Overall and abdominal obesity are well-established risk factors for cardiometabolic disease. However, associations of overall and abdominal adiposity with electrocardiographic (ECG) markers of subclinical cardiovascular disease (CVD) have not yet been fully elucidated. Therefore, we investigated these associations in a population without preexisting CVD. We performed cross-sectional analyses in the Netherlands Epidemiology of Obesity Study. Body mass index (BMI), total body fat, and waist circumference were assessed in all participants, and abdominal subcutaneous adipose tissue and visceral adipose tissue (by magnetic resonance imaging) were assessed in a random subgroup. ECG parameters were determined using 12-lead electrocardiograms. We performed linear regression analyses, adjusting for potential confounding factors and, when investigating abdominal adiposity, additionally for total body fat. After exclusion of participants with preexisting CVD (n = 654), 5,939 individuals (42% men) were analyzed, with a mean (SD) age of 55 (6) years and BMI of 26.3 (4.4) kg/m2. Measures of both overall and abdominal adiposity were associated with ECG parameters but none of these measures was more strongly associated than the others. For example, heart rate (beats/min) increased per SD higher BMI (2.2; 95% confidence interval 1.9,2.5), total body fat (2.9; 2.4,3.4), subcutaneous adipose tissue (2.3;1.7,2.9), waist circumference (2.1; 1.4,2.8), and visceral adipose tissue (1.7; 0.8,2.5).

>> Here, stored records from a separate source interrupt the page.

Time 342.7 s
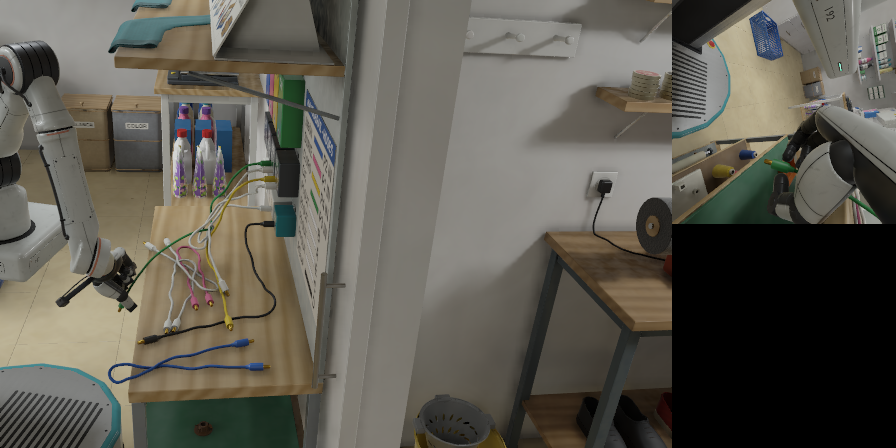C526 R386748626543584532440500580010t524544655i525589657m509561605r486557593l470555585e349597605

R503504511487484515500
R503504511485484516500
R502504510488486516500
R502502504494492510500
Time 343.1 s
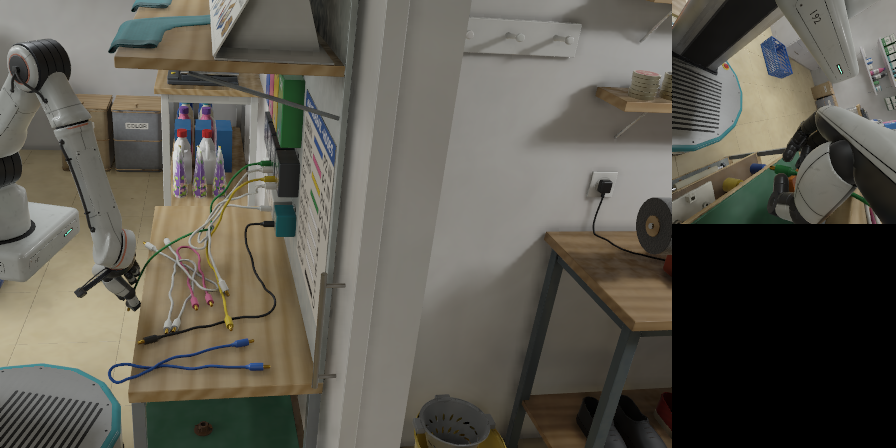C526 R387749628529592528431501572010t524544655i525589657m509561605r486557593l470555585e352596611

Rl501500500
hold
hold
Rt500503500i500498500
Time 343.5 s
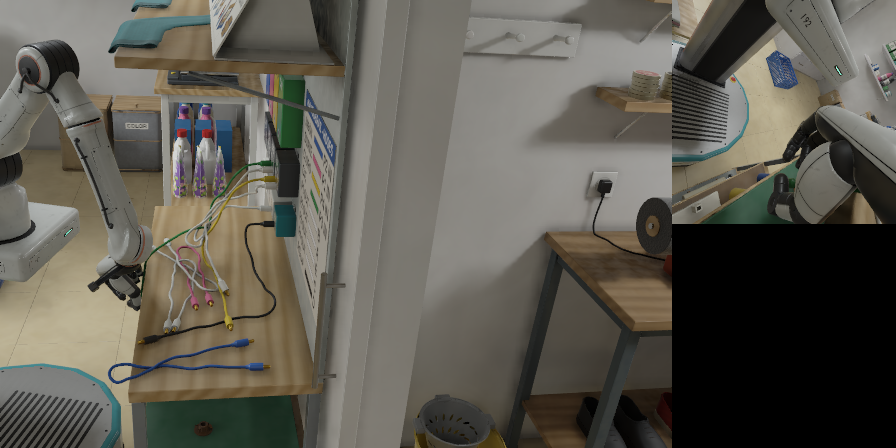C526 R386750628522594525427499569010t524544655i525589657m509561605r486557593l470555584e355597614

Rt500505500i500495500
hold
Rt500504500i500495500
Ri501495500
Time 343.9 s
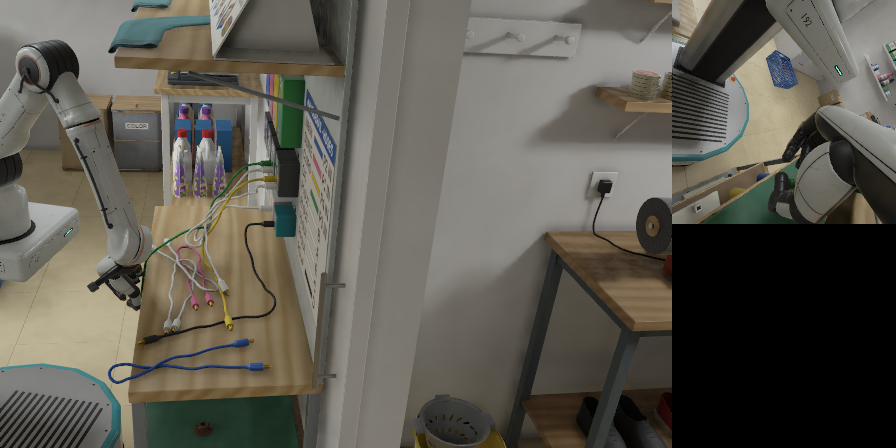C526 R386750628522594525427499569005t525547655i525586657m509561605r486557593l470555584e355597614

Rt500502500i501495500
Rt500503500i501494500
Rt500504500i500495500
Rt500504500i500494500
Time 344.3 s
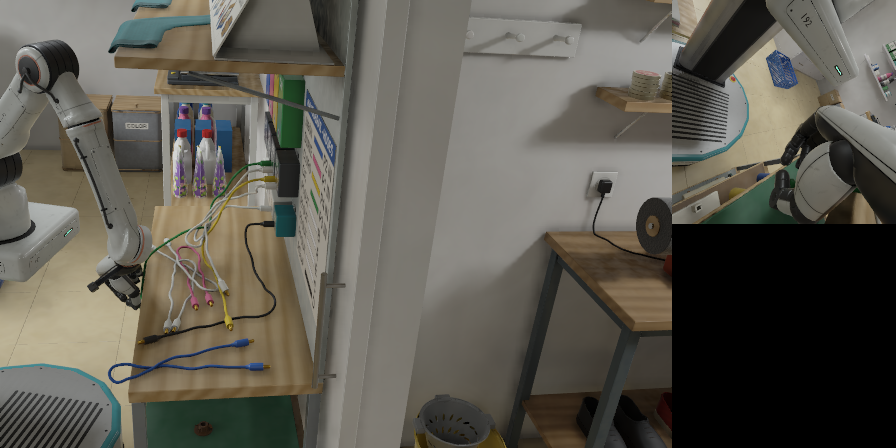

In subgroup analyses based on gender and cardiovascular risk factors, no consistent interactions were observed. In conclusion, in a middle-aged population without preexisting CVD, measures of both overall and abdominal adiposity were associated with ECG parameters. Future studies should evaluate the added value of adiposity measures in electrocardiography-based diagnoses and the prognostic value of adding adiposity measures to risk prediction tools.

Item Type:Articles
Additional Information:The authors acknowledge the support from The Netherlands Cardiovascular Research Initiative, an initiative with support of the Dutch Heart Foundation (CVON2014-02 ENERGISE).
Status:Published
Refereed:Yes
Glasgow Author(s) Enlighten ID:Macfarlane, Professor Peter
Authors: Elffers, T. W., de Mutsert, R., Lamb, H. J., Maan, A. C., Macfarlane, P. W., Willems van Dijk, K., Rosendaal, F. R., Jukema, J. W., and Trompet, S.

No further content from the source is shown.